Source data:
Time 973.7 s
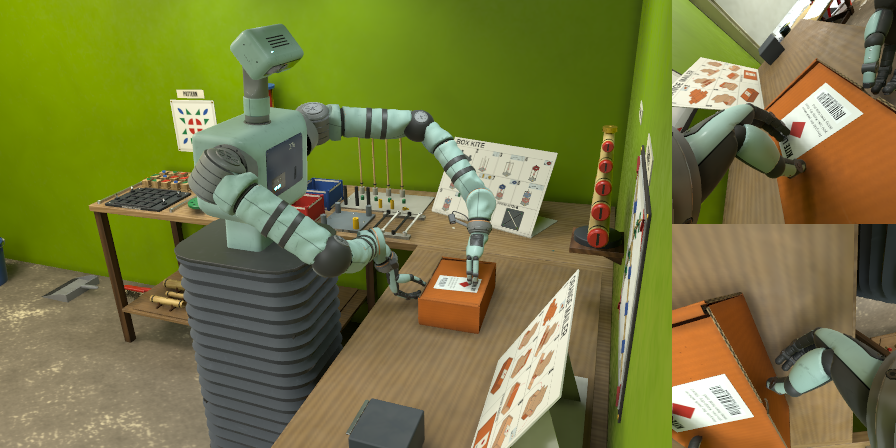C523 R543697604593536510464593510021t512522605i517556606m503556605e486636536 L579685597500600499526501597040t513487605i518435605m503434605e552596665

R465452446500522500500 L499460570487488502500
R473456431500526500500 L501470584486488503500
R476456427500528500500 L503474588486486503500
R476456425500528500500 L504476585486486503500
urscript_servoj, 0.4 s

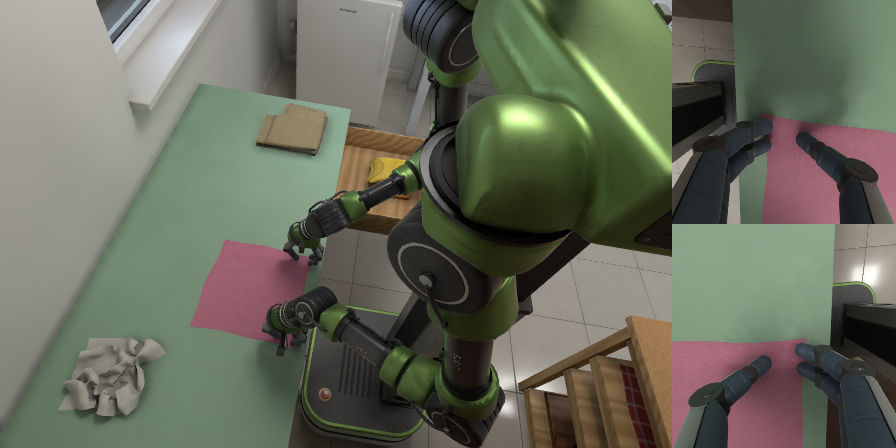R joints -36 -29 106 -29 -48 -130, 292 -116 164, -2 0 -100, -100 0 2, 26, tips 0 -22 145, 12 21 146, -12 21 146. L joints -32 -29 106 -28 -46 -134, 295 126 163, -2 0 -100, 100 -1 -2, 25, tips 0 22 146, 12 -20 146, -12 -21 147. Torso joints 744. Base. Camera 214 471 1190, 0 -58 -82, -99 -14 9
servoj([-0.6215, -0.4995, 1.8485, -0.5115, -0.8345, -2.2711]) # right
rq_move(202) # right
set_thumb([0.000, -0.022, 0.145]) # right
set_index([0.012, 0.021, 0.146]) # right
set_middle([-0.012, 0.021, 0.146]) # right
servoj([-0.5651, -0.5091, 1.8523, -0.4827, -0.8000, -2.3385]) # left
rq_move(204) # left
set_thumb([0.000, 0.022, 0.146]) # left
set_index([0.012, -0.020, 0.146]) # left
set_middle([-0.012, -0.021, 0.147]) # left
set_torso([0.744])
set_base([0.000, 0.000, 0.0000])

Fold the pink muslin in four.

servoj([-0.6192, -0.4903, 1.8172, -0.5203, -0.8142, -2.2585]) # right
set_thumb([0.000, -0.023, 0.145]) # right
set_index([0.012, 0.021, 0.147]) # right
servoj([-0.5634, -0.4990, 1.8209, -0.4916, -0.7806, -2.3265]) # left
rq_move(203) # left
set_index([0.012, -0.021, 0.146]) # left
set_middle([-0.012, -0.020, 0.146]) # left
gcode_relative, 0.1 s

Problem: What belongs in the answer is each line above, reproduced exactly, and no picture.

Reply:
Time 973.7 s
C523 R543697604593536510464593510021t512522605i517556606m503556605e486636536 L579685597500600499526501597040t513487605i518435605m503434605e552596665

R465452446500522500500 L499460570487488502500
R473456431500526500500 L501470584486488503500
R476456427500528500500 L503474588486486503500
R476456425500528500500 L504476585486486503500
urscript_servoj, 0.4 s

R joints -36 -29 106 -29 -48 -130, 292 -116 164, -2 0 -100, -100 0 2, 26, tips 0 -22 145, 12 21 146, -12 21 146. L joints -32 -29 106 -28 -46 -134, 295 126 163, -2 0 -100, 100 -1 -2, 25, tips 0 22 146, 12 -20 146, -12 -21 147. Torso joints 744. Base. Camera 214 471 1190, 0 -58 -82, -99 -14 9
servoj([-0.6215, -0.4995, 1.8485, -0.5115, -0.8345, -2.2711]) # right
rq_move(202) # right
set_thumb([0.000, -0.022, 0.145]) # right
set_index([0.012, 0.021, 0.146]) # right
set_middle([-0.012, 0.021, 0.146]) # right
servoj([-0.5651, -0.5091, 1.8523, -0.4827, -0.8000, -2.3385]) # left
rq_move(204) # left
set_thumb([0.000, 0.022, 0.146]) # left
set_index([0.012, -0.020, 0.146]) # left
set_middle([-0.012, -0.021, 0.147]) # left
set_torso([0.744])
set_base([0.000, 0.000, 0.0000])

Fold the pink muslin in four.

servoj([-0.6192, -0.4903, 1.8172, -0.5203, -0.8142, -2.2585]) # right
set_thumb([0.000, -0.023, 0.145]) # right
set_index([0.012, 0.021, 0.147]) # right
servoj([-0.5634, -0.4990, 1.8209, -0.4916, -0.7806, -2.3265]) # left
rq_move(203) # left
set_index([0.012, -0.021, 0.146]) # left
set_middle([-0.012, -0.020, 0.146]) # left
gcode_relative, 0.1 s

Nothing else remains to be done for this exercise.